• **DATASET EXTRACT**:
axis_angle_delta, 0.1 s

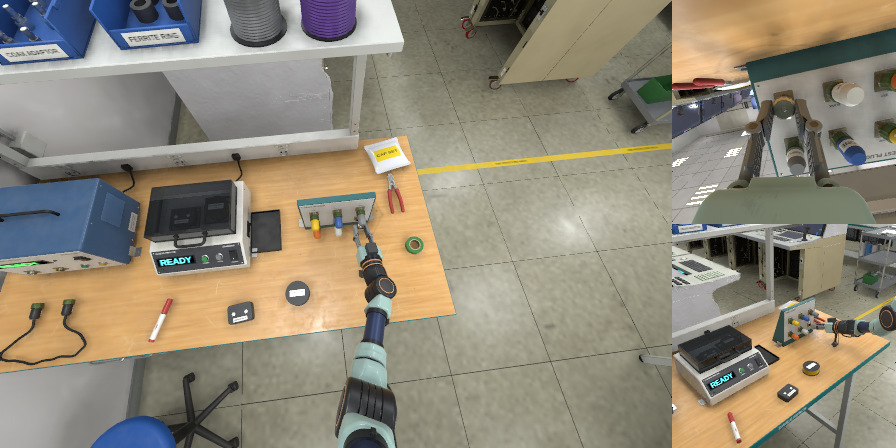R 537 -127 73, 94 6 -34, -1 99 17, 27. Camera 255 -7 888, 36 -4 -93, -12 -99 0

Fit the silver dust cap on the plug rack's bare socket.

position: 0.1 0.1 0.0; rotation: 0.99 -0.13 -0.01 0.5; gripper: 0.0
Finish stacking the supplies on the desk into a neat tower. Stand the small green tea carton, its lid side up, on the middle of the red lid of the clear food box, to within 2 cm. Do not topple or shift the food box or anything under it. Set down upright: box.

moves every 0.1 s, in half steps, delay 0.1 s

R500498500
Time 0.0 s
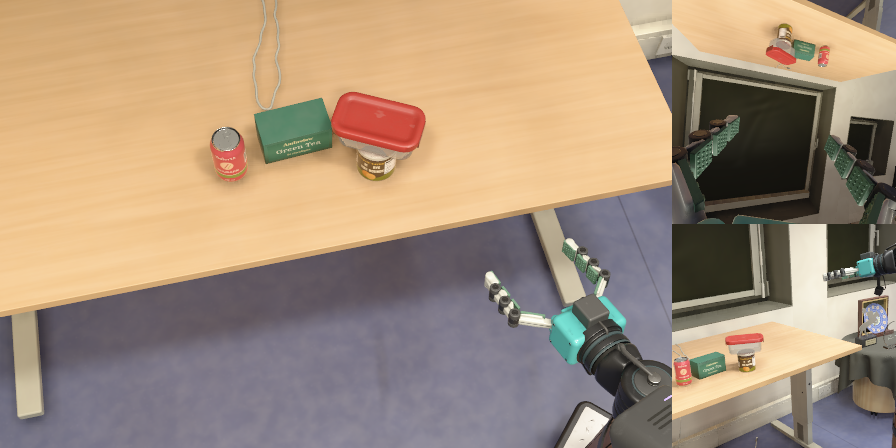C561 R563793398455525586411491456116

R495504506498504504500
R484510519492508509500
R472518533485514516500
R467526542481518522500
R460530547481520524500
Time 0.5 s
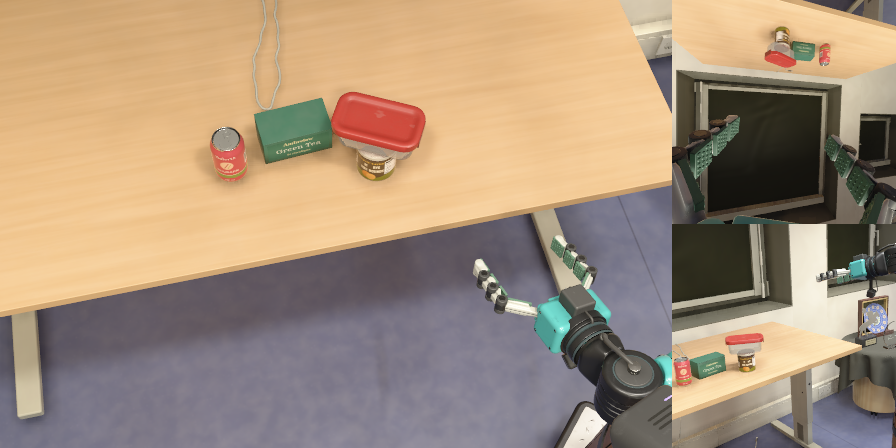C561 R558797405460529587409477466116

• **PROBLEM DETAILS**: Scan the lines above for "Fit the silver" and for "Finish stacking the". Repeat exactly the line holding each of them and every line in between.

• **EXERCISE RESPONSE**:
Fit the silver dust cap on the plug rack's bare socket.

position: 0.1 0.1 0.0; rotation: 0.99 -0.13 -0.01 0.5; gripper: 0.0
Finish stacking the supplies on the desk into a neat tower. Stand the small green tea carton, its lid side up, on the middle of the red lid of the clear food box, to within 2 cm. Do not topple or shift the food box or anything under it. Set down upright: box.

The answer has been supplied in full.